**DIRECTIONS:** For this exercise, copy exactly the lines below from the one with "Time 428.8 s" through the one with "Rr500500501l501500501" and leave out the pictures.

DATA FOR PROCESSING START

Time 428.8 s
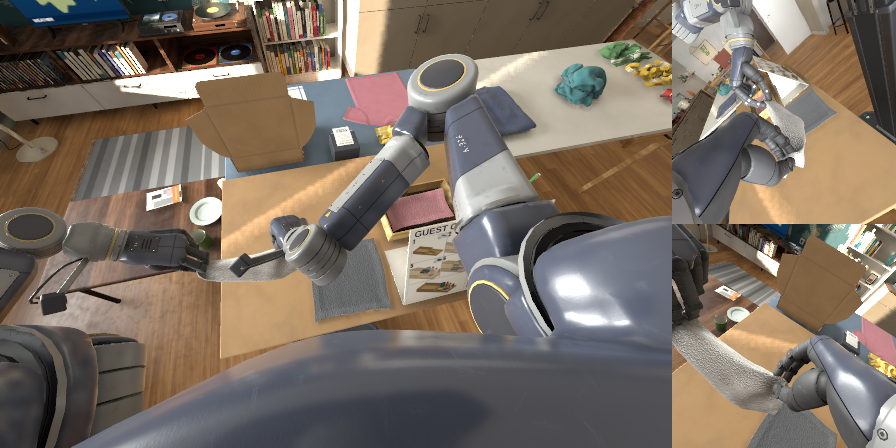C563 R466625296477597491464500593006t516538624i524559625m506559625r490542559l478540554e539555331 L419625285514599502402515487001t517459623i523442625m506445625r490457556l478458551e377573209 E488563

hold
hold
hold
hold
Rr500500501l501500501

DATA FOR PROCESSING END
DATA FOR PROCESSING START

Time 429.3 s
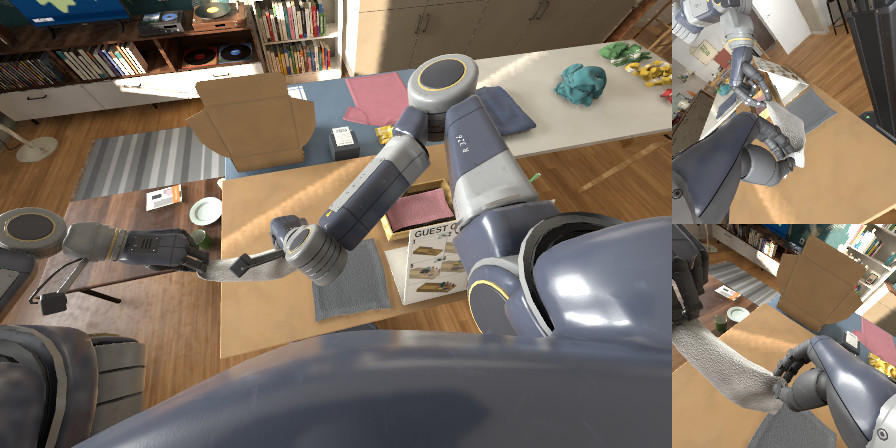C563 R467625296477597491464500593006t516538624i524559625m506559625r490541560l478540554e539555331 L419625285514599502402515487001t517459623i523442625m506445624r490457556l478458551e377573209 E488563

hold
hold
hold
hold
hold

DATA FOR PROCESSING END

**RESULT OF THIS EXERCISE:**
Time 428.8 s
C563 R466625296477597491464500593006t516538624i524559625m506559625r490542559l478540554e539555331 L419625285514599502402515487001t517459623i523442625m506445625r490457556l478458551e377573209 E488563

hold
hold
hold
hold
Rr500500501l501500501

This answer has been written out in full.